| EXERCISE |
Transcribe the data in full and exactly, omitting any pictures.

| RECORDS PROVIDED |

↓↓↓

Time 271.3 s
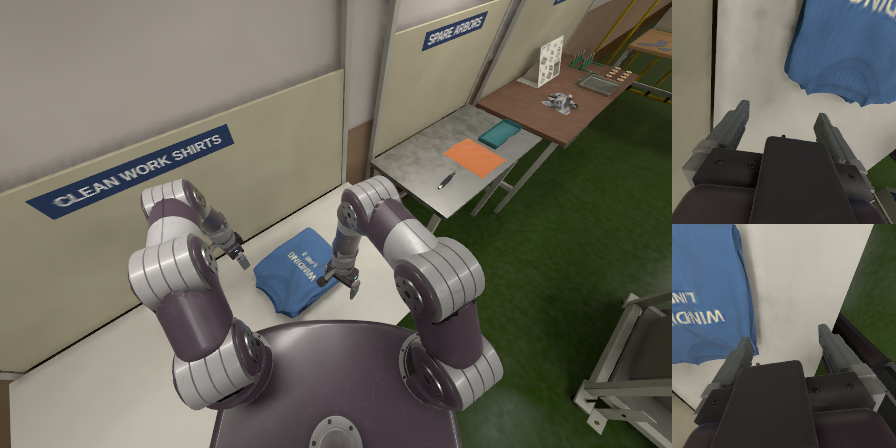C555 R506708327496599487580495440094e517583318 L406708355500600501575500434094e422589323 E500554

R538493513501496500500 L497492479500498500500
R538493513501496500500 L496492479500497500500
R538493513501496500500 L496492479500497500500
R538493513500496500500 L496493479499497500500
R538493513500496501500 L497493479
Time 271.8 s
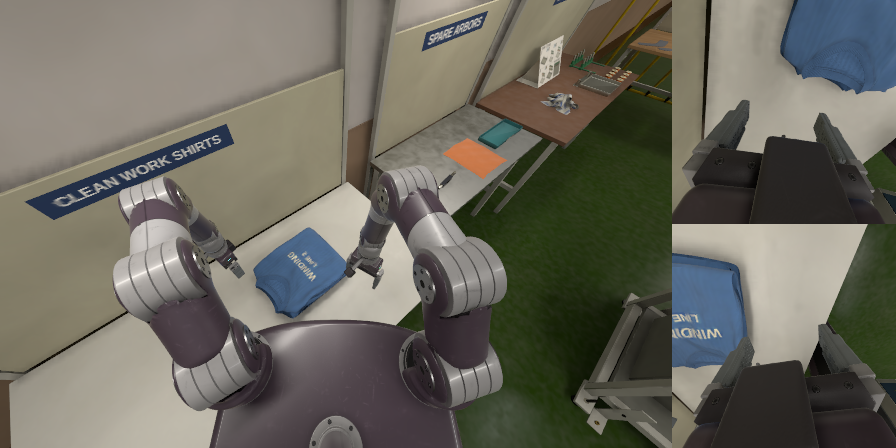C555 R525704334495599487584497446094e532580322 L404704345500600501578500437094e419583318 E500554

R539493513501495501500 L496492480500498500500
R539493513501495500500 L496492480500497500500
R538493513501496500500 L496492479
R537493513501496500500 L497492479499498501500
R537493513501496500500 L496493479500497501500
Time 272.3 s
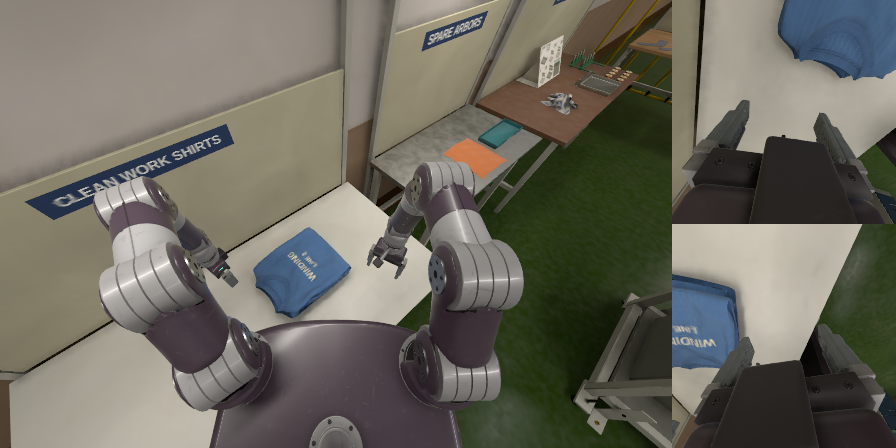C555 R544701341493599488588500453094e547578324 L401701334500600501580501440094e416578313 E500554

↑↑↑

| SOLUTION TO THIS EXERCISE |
Time 271.3 s
C555 R506708327496599487580495440094e517583318 L406708355500600501575500434094e422589323 E500554

R538493513501496500500 L497492479500498500500
R538493513501496500500 L496492479500497500500
R538493513501496500500 L496492479500497500500
R538493513500496500500 L496493479499497500500
R538493513500496501500 L497493479
Time 271.8 s
C555 R525704334495599487584497446094e532580322 L404704345500600501578500437094e419583318 E500554

R539493513501495501500 L496492480500498500500
R539493513501495500500 L496492480500497500500
R538493513501496500500 L496492479
R537493513501496500500 L497492479499498501500
R537493513501496500500 L496493479500497501500
Time 272.3 s
C555 R544701341493599488588500453094e547578324 L401701334500600501580501440094e416578313 E500554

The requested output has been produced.